Remark: "locally free" means that the $\mathcal{O}_Y$-module $f_* \mathcal{O}_X$ is locally free

The author claims that $f$ is (as topol map) closed and open.

Why?

My ideas:

Firstly, regarding closeness it suffice to show that $f$ is proper. The high tech weapon would be the valuative criterion for properness conbining with the fact that finite maps are integral and for integral ring maps $R \to A$ the going up works.

Is there exist a more "elementary" argument without valuative criterion for "finite implies proper"?

Secondly the author claims that the map is also open by local freeness of $f_* \mathcal{O}_X$. This sould imply that $f_* \mathcal{O}_X$ has non zero stalks. Why does this imply the openness?

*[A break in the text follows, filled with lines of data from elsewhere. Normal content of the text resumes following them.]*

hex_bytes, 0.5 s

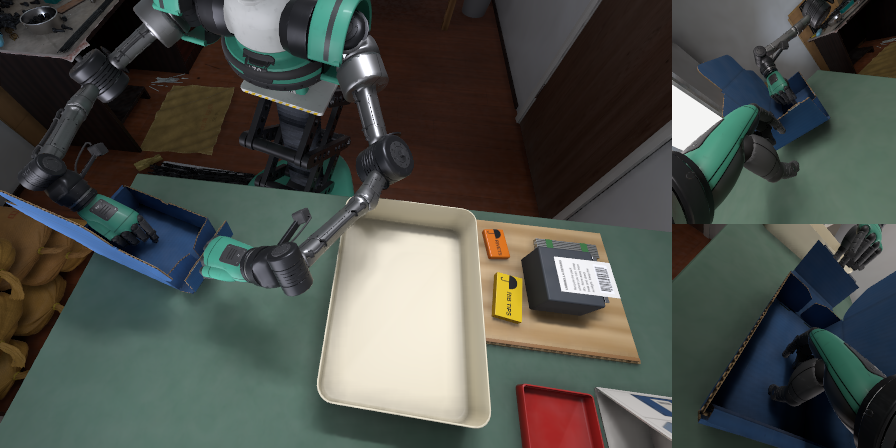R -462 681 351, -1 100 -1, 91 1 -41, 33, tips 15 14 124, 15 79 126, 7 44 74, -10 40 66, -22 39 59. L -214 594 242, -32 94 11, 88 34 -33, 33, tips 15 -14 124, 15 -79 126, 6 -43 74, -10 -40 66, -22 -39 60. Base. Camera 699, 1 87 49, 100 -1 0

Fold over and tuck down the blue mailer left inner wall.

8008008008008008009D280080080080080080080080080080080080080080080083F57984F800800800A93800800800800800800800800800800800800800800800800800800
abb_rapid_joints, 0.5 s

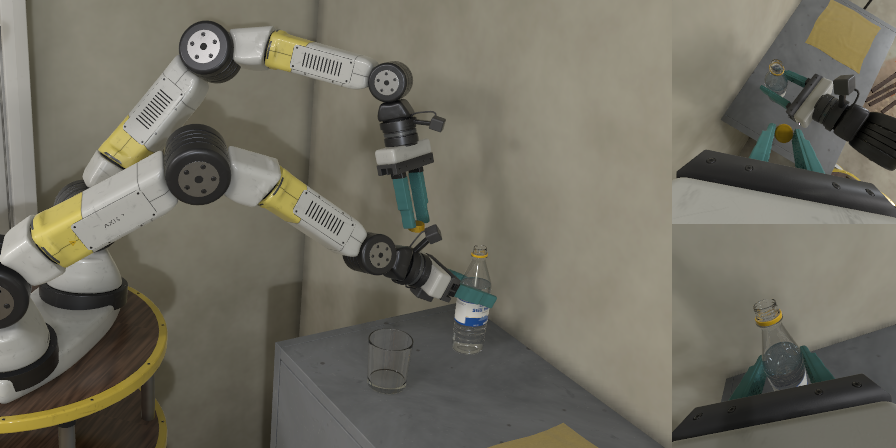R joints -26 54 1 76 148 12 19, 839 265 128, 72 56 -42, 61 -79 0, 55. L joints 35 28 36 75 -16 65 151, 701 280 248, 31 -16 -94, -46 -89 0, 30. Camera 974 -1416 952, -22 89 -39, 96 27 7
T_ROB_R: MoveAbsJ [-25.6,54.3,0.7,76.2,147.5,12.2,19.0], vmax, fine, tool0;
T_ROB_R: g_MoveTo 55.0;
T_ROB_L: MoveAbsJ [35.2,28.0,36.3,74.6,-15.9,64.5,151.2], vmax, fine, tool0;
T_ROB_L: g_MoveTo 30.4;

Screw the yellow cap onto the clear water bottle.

UPDATE: Thanks to Alex Youcis' great answer below meanwhile several questions were solved. To only problem I'm still faced is Szamuely's argument that local freeness of $f_* \mathcal{O}_X$ implies that the image $f(X)$ is open. One way - as Alex stated - is to use the fact that locally free imply flat and then argue that flat and finite presentation implies open. That's fine.

But from the didactical point of view I'm still interested in Szamuely's argument concretely: he makes the to observation that for all $y \in Y$ the stalk $(f_*\mathcal{O}_X)_y \cong \mathcal{O}^n_{Y,y}$ isn't zero. How does this already imply that the map $f$ is open?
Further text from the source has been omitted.